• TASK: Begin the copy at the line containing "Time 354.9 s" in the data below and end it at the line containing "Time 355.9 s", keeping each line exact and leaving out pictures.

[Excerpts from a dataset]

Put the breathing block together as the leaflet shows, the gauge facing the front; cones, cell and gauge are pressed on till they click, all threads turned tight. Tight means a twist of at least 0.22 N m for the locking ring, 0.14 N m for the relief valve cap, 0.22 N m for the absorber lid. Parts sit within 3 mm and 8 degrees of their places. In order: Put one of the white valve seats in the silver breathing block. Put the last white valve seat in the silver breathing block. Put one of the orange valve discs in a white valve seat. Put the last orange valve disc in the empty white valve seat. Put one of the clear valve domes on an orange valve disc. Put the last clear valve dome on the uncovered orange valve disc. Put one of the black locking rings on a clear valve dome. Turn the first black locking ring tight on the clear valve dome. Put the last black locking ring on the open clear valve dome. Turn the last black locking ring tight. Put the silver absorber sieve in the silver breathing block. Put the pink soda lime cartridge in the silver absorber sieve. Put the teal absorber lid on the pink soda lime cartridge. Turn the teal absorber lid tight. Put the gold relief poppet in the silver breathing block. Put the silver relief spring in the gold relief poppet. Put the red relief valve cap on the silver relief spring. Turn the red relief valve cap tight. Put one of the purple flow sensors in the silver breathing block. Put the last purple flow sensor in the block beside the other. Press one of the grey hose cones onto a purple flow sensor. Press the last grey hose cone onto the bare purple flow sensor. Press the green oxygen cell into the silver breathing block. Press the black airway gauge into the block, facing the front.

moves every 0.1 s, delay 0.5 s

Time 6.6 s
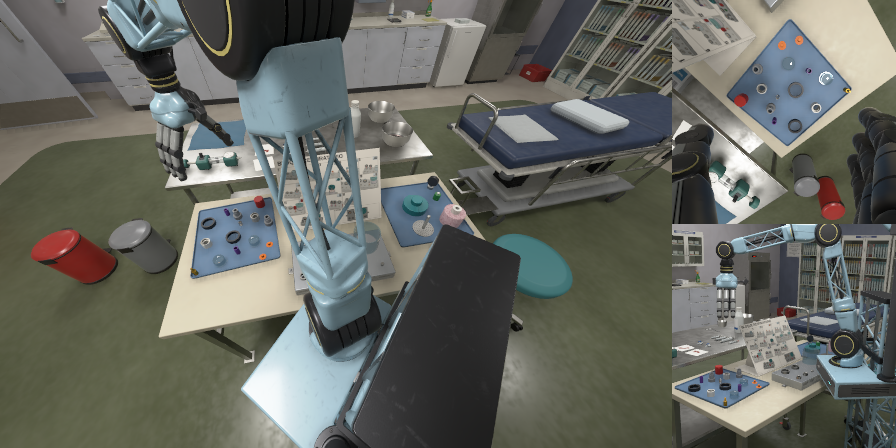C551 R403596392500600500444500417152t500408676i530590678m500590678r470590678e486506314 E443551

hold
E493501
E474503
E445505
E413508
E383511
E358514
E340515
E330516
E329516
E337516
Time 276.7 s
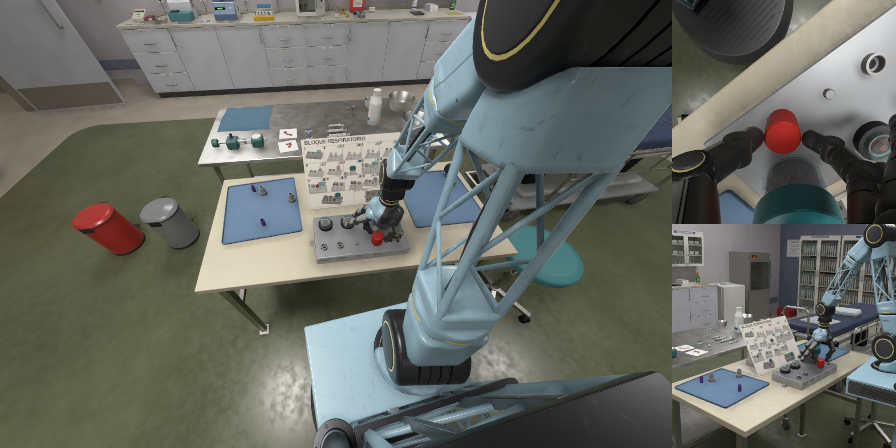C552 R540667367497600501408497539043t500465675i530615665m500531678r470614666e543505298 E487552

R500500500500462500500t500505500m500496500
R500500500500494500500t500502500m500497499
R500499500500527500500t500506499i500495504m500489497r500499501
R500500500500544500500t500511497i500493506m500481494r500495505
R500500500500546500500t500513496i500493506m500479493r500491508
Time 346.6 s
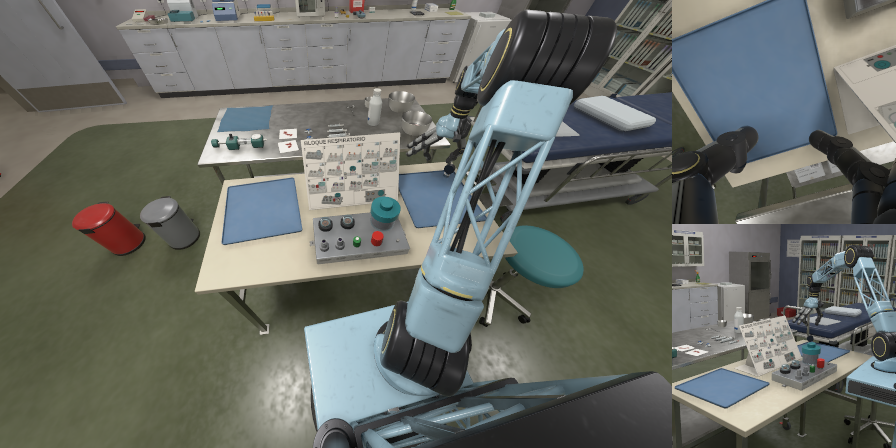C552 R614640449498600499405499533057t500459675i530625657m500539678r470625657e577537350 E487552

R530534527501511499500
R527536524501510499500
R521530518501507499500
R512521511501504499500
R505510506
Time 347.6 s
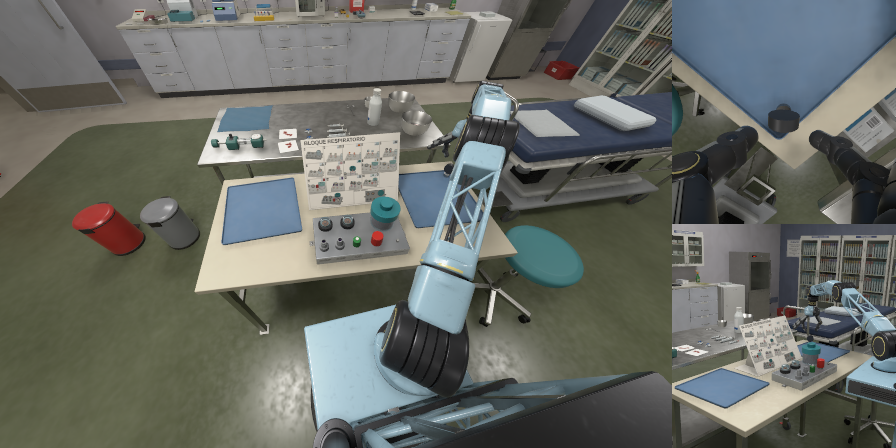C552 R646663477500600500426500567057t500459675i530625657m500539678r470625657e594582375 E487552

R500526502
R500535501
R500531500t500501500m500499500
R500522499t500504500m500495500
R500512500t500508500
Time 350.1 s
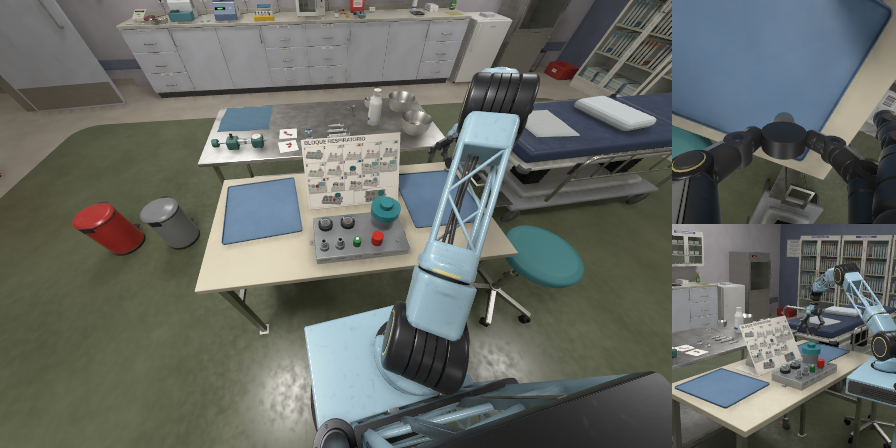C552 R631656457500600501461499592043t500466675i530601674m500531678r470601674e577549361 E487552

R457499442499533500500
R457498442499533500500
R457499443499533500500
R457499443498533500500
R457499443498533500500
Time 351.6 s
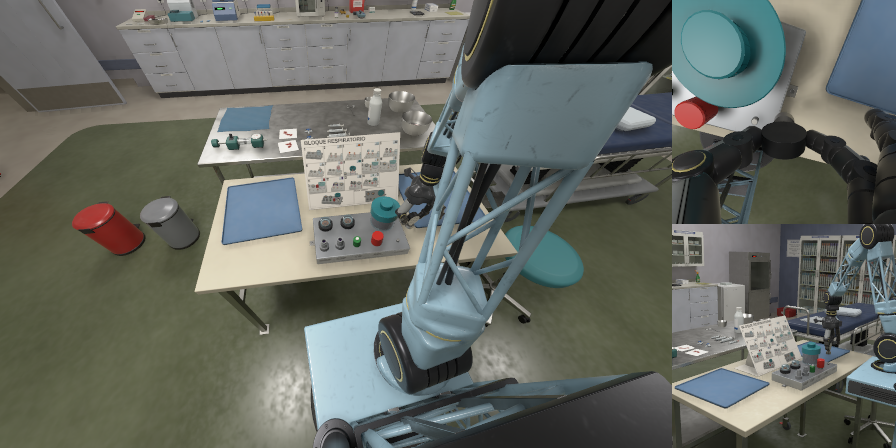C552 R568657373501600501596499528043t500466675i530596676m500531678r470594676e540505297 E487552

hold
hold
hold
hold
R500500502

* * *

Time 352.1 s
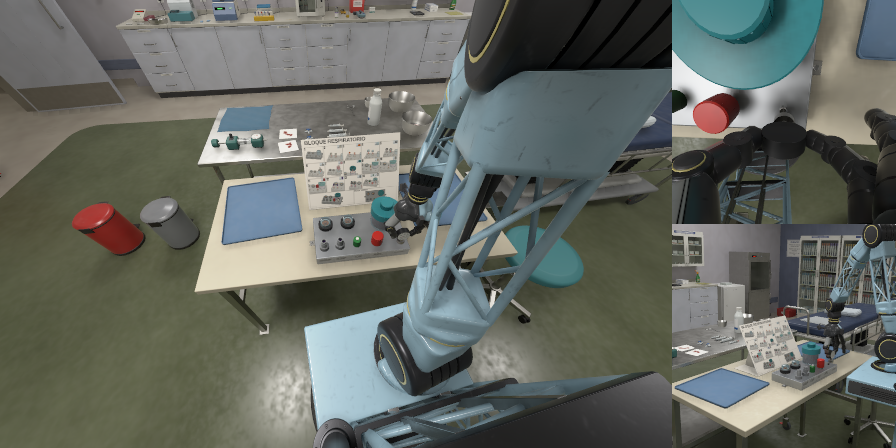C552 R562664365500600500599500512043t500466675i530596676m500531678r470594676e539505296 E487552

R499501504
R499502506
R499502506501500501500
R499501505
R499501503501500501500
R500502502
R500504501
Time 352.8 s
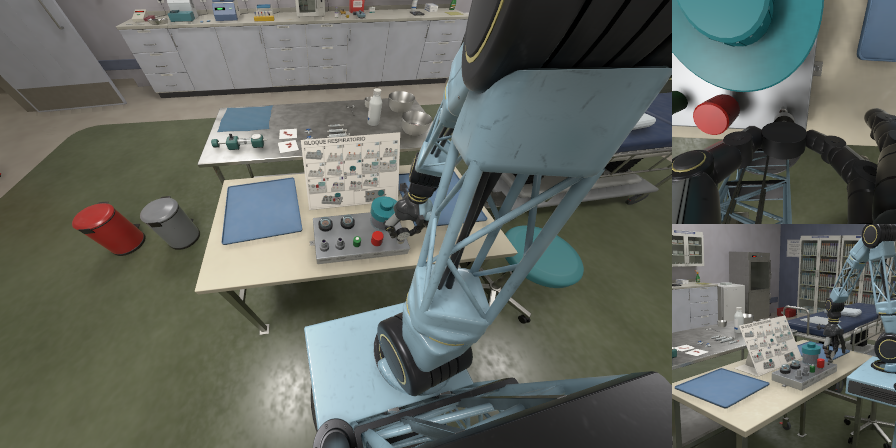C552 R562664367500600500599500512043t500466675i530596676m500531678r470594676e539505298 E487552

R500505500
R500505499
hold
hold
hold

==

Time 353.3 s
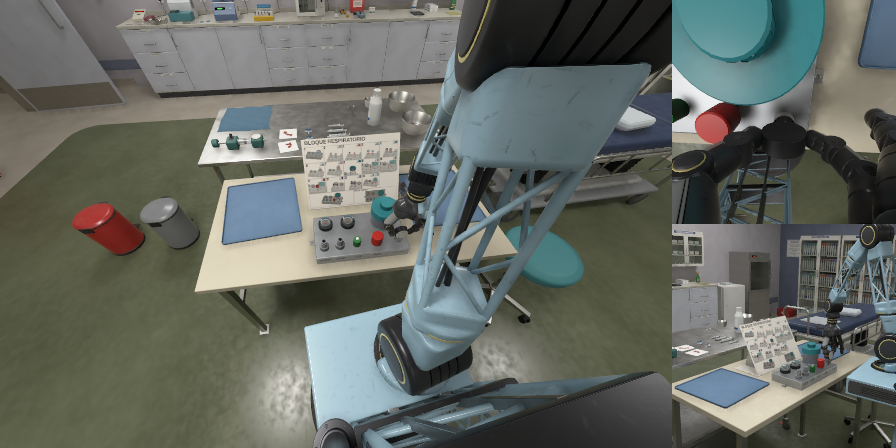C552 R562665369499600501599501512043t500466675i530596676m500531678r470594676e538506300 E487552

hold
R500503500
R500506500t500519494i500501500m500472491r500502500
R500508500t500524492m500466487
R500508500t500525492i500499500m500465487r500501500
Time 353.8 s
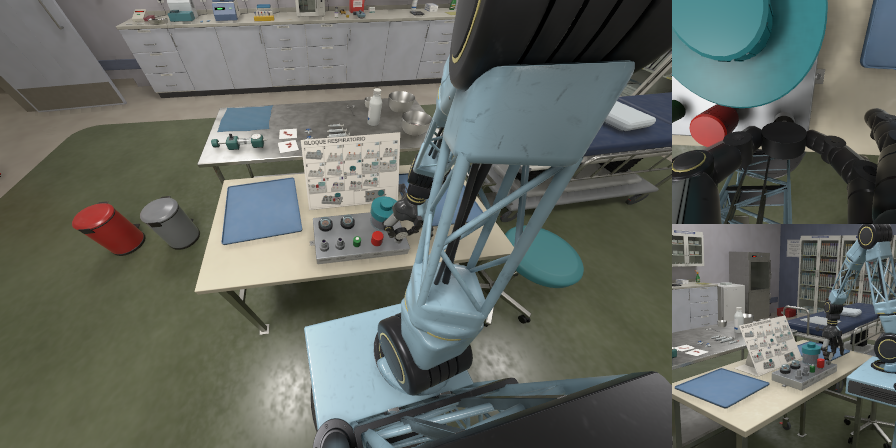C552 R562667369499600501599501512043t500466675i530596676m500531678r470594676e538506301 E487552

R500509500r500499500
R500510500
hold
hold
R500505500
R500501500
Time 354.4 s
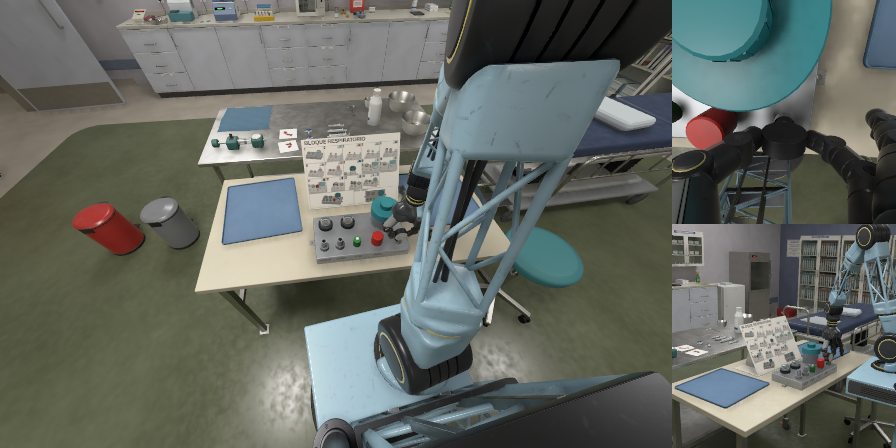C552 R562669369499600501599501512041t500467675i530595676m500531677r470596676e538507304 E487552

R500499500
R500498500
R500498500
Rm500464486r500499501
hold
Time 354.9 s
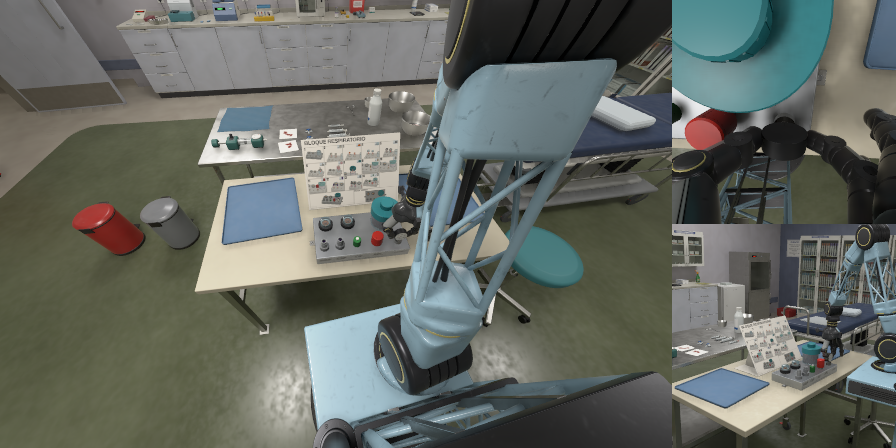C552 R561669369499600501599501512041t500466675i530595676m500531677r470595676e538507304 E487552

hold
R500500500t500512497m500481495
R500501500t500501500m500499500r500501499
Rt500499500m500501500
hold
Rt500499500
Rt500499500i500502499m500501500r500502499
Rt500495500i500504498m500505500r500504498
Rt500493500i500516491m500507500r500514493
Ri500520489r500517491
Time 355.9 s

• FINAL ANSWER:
Time 354.9 s
C552 R561669369499600501599501512041t500466675i530595676m500531677r470595676e538507304 E487552

hold
R500500500t500512497m500481495
R500501500t500501500m500499500r500501499
Rt500499500m500501500
hold
Rt500499500
Rt500499500i500502499m500501500r500502499
Rt500495500i500504498m500505500r500504498
Rt500493500i500516491m500507500r500514493
Ri500520489r500517491
Time 355.9 s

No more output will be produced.